Après La vie est un roman (1983) et l'Amour à mort (1984), qui ont reçu un accueil mitigé, Resnais tourne Mélo (1986, d'après Henry Bernstein), réussissant à faire une véritable œuvre cinématographique, divertissante mais sensible, d'une pièce de théâtre au ton assez vieilli. Vient ensuite I Want to Go Home (1989), comédie avec laquelle le cinéaste rend hommage à la bande dessinée. En 1993, avec un diptyque constitué par Smoking/No Smoking (d'après Alan Ayckbourn), puis en 1997, avec On connaît la chanson (sur un scénario d'Agnès Jaoui et Jean-Pierre Bacri), réalisations d'une éblouissante virtuosité, il témoigne, avec un humour mélancolique, des névroses hypocondriaques de notre société. Il revient en 2003 avec Pas sur la bouche, magistrale adaptation d'une comédie musicale d'André Barde et Maurice Yvain qui connut un succès retentissant dans les années 1925. En 2006, il signe Cœurs, variation sur la solitude, dans lequel on retrouve Sabine Azéma et Pierre Arditi, son couple fétiche à l'écran. De nouveau savoureusement servi par le jeu mutin de Sabine Azéma, les Herbes folles (d'après le roman l'Incident de Christian Gailly) – qui vaut à Alain Resnais un prix exceptionnel pour l'ensemble de son œuvre au Festival de Cannes en 2009 – témoigne d'une fantaisie et d'une liberté de ton qui s'inscrit dans la lignée du surréalisme. Suivent encore Vous n’avez encore rien vu (2012), libre adaptation de la pièce Eurydice de Jean Anouilh, et Aimer, boire et chanter (2014, d’après Alan Ayckbourn).

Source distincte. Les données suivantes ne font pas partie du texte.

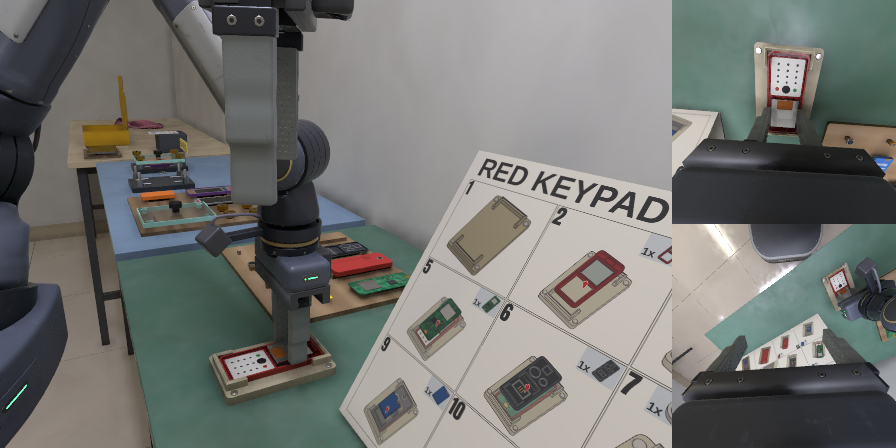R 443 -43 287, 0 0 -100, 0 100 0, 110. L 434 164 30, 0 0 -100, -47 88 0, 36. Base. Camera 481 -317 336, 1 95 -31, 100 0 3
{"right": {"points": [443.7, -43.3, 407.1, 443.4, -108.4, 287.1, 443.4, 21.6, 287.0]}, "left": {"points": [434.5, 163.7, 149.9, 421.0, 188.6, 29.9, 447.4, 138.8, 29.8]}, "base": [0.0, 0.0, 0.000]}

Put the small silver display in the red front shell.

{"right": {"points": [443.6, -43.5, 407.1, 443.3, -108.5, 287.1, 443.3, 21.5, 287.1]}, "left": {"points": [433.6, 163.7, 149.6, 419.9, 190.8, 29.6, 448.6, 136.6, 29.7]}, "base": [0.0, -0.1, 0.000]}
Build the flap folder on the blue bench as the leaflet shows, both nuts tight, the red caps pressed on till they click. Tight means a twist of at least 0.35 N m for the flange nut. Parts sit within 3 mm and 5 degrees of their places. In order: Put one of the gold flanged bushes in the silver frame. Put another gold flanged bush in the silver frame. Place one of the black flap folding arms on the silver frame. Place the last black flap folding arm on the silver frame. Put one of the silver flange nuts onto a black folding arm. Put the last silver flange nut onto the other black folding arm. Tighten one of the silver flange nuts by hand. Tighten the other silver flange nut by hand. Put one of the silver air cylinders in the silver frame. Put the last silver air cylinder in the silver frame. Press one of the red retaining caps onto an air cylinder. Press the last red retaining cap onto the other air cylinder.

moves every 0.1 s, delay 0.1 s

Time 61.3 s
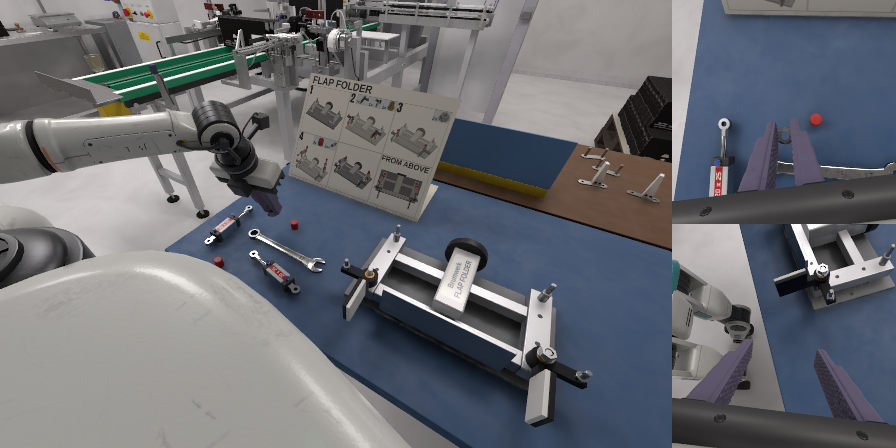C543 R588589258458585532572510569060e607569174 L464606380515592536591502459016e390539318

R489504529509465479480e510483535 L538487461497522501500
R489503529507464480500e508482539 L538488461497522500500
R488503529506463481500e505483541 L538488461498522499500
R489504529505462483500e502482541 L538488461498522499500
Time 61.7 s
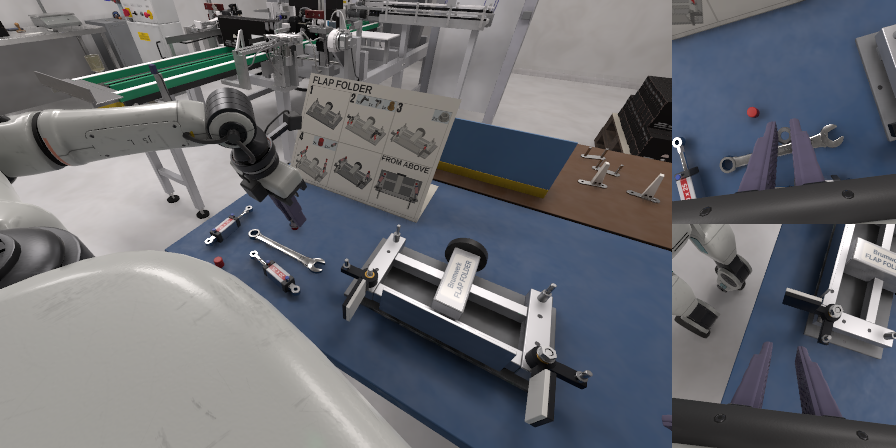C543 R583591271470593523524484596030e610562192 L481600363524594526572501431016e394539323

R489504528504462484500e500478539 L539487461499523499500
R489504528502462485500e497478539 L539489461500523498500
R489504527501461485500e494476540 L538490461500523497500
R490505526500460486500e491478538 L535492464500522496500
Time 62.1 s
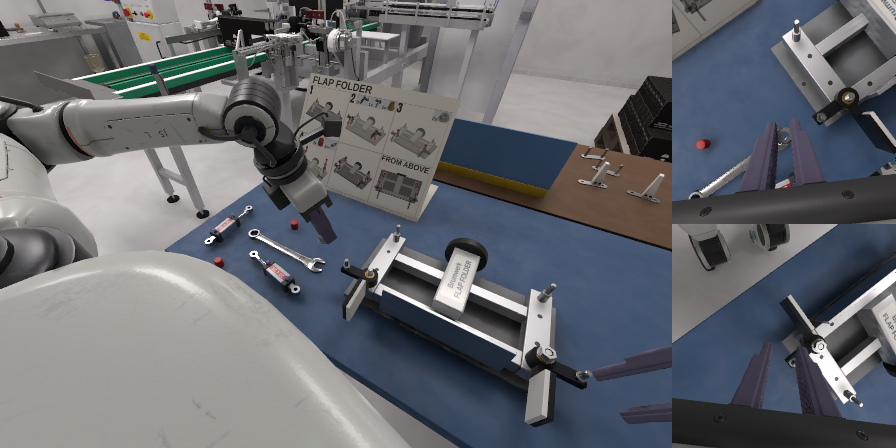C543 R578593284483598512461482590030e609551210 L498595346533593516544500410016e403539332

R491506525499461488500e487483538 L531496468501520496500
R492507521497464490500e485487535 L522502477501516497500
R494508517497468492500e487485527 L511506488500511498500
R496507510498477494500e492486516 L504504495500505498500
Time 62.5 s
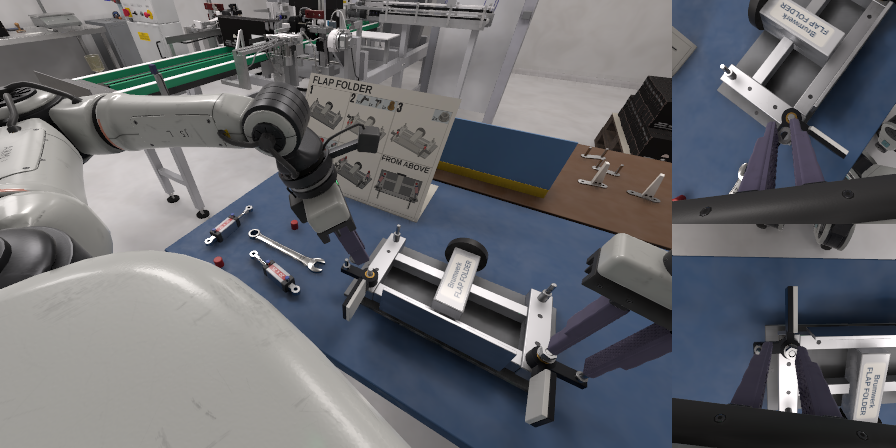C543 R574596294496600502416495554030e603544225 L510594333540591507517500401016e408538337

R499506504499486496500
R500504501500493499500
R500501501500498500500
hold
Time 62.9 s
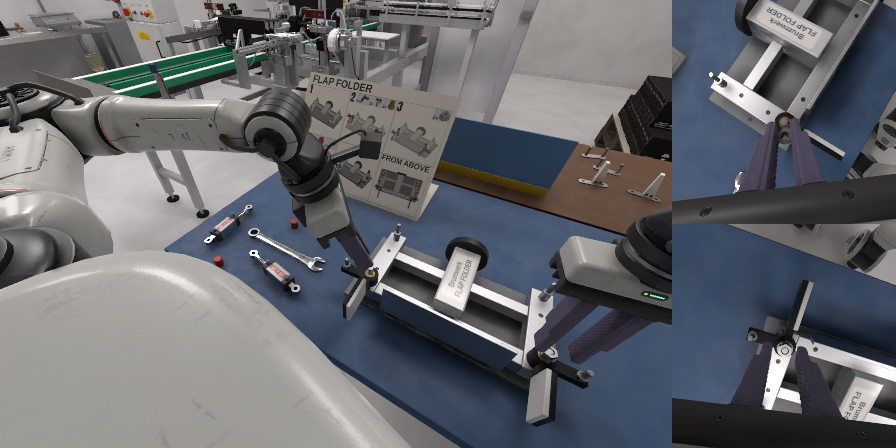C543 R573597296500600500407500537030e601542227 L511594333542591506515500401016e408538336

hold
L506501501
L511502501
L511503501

Créateur difficile, Resnais n'est certes pas un cinéaste « commercial ». La critique s'accorde toutefois à reconnaître en lui un créateur de formes originales, l'inventeur de la modernité du cinéma français. Travellings obsessionnels, montage fragmentant le temps et la mémoire, intérêt pour la photographie, la bande dessinée, la musique, le théâtre ou l'opérette ne sont que quelques traits d'une création totalement à part.